Bedürfnisorientiertes Miteinander von Kita und Familie

Bei der Zusammenarbeit von Kita und Familie haben Fachkräfte die Aufgabe, die Bedürfnisse aller zu berücksichtigen – der Kinder, Familien und des pädagogischen Teams. Dazu braucht es Respekt, aber auch Vertrauen. Schließlich geht es allen um ein gemeinsames Ziel: das Wohl des Kindes.

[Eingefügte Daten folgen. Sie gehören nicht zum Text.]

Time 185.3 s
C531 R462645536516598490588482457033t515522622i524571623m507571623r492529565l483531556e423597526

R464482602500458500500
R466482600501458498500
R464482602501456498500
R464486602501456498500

Kinder ganzheitlich begleiten

Ob Krippe, Kita und Kindertagespflege: Die Zusammenarbeit von pädagogischen Fachkräften mit den Eltern spielt eine zentrale Rolle. Wie das Kind die Welt um sich herum kennenlernt und sich neuen Erfahrungen gegenüber öffnet, bestimmt nicht nur eine Bezugsperson. Für eine ganzheitliche Entwicklung braucht es alle: die leiblichen Elternteile und/oder Adoptiv- und Pflegeeltern, Partner:innen der Elternteile, andere nahestehende Bindungspersonen und professionelle Bezugs- und Betreuungspersonen.1

„Um ein Kind zu erziehen, braucht es ein ganzes Dorf.“ (Afrikanisches Sprichwort)

Eine Frage des Respekts

In der Zusammenarbeit von Fachkraft und Familie geht es immer um eine gute Balance von Achtung und Einfühlungsvermögen, Nähe und Abgrenzung. Die Grundlage dafür ist der Respekt füreinander. Während pädagogische Fachkräfte Bindungspersonen auf Zeit sind, begleitet die Familie das Kind meist bereits seit seiner Geburt. Sie sind die primären Bezugspersonen. Denn in der Regel gilt:

  • Die Familie ist Teil seines Lebens, lange bevor das Kind in die Kita kommt. 
  • Die Familie ist für das Kind verantwortlich, wenn die Kita schon längst nicht mehr aktiver Teil seines Lebens ist.2

Dadurch sind Familien die wichtigsten Partner:innen für Fachkräfte in Krippe, Kita und Kindertagespflege. Als Pädagog:innen sind wir es den Kindern schuldig, ihren Bindungspersonen und gegenüber Wertschätzung und Respekt entgegenzubringen – unabhängig von Person, Herkunft und Religion.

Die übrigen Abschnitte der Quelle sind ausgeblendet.